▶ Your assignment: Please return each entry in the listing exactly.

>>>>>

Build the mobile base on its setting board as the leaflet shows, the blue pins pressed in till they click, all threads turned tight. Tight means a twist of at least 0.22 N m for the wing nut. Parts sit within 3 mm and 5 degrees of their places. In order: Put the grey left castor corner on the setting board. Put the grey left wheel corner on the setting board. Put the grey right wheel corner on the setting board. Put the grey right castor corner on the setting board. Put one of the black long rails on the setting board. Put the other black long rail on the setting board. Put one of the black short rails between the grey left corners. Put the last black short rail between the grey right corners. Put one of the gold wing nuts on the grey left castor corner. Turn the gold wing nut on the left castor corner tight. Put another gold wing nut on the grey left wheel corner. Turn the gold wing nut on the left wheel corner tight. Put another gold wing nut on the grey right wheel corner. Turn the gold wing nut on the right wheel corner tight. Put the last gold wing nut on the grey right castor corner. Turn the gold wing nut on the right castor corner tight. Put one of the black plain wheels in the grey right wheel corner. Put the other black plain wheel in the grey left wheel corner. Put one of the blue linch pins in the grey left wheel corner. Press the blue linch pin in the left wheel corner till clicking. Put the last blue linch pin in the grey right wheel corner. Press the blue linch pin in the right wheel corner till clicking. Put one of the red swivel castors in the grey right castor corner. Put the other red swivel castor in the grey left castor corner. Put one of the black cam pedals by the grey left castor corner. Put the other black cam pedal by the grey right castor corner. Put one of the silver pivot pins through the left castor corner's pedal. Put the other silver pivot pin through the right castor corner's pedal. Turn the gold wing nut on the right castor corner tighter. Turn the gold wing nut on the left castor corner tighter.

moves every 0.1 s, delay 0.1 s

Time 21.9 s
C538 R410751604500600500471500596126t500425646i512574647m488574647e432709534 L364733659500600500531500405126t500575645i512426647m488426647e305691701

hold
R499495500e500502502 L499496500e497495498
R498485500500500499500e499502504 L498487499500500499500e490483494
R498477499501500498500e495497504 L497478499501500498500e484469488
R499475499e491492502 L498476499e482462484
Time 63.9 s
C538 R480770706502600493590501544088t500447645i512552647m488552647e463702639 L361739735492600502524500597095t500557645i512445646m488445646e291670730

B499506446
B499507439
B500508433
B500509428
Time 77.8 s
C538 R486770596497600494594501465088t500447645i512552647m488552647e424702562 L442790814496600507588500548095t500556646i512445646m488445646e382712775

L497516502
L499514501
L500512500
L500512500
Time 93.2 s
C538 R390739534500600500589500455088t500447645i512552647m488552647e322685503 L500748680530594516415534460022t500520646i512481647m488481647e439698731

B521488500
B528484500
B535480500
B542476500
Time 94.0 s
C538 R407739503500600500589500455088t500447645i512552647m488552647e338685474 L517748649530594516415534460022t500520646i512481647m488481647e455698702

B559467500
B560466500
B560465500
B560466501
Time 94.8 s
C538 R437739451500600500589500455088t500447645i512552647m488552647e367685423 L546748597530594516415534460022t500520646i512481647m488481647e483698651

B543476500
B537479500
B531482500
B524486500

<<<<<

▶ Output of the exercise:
Build the mobile base on its setting board as the leaflet shows, the blue pins pressed in till they click, all threads turned tight. Tight means a twist of at least 0.22 N m for the wing nut. Parts sit within 3 mm and 5 degrees of their places. In order: Put the grey left castor corner on the setting board. Put the grey left wheel corner on the setting board. Put the grey right wheel corner on the setting board. Put the grey right castor corner on the setting board. Put one of the black long rails on the setting board. Put the other black long rail on the setting board. Put one of the black short rails between the grey left corners. Put the last black short rail between the grey right corners. Put one of the gold wing nuts on the grey left castor corner. Turn the gold wing nut on the left castor corner tight. Put another gold wing nut on the grey left wheel corner. Turn the gold wing nut on the left wheel corner tight. Put another gold wing nut on the grey right wheel corner. Turn the gold wing nut on the right wheel corner tight. Put the last gold wing nut on the grey right castor corner. Turn the gold wing nut on the right castor corner tight. Put one of the black plain wheels in the grey right wheel corner. Put the other black plain wheel in the grey left wheel corner. Put one of the blue linch pins in the grey left wheel corner. Press the blue linch pin in the left wheel corner till clicking. Put the last blue linch pin in the grey right wheel corner. Press the blue linch pin in the right wheel corner till clicking. Put one of the red swivel castors in the grey right castor corner. Put the other red swivel castor in the grey left castor corner. Put one of the black cam pedals by the grey left castor corner. Put the other black cam pedal by the grey right castor corner. Put one of the silver pivot pins through the left castor corner's pedal. Put the other silver pivot pin through the right castor corner's pedal. Turn the gold wing nut on the right castor corner tighter. Turn the gold wing nut on the left castor corner tighter.

moves every 0.1 s, delay 0.1 s

Time 21.9 s
C538 R410751604500600500471500596126t500425646i512574647m488574647e432709534 L364733659500600500531500405126t500575645i512426647m488426647e305691701

hold
R499495500e500502502 L499496500e497495498
R498485500500500499500e499502504 L498487499500500499500e490483494
R498477499501500498500e495497504 L497478499501500498500e484469488
R499475499e491492502 L498476499e482462484
Time 63.9 s
C538 R480770706502600493590501544088t500447645i512552647m488552647e463702639 L361739735492600502524500597095t500557645i512445646m488445646e291670730

B499506446
B499507439
B500508433
B500509428
Time 77.8 s
C538 R486770596497600494594501465088t500447645i512552647m488552647e424702562 L442790814496600507588500548095t500556646i512445646m488445646e382712775

L497516502
L499514501
L500512500
L500512500
Time 93.2 s
C538 R390739534500600500589500455088t500447645i512552647m488552647e322685503 L500748680530594516415534460022t500520646i512481647m488481647e439698731

B521488500
B528484500
B535480500
B542476500
Time 94.0 s
C538 R407739503500600500589500455088t500447645i512552647m488552647e338685474 L517748649530594516415534460022t500520646i512481647m488481647e455698702

B559467500
B560466500
B560465500
B560466501
Time 94.8 s
C538 R437739451500600500589500455088t500447645i512552647m488552647e367685423 L546748597530594516415534460022t500520646i512481647m488481647e483698651

B543476500
B537479500
B531482500
B524486500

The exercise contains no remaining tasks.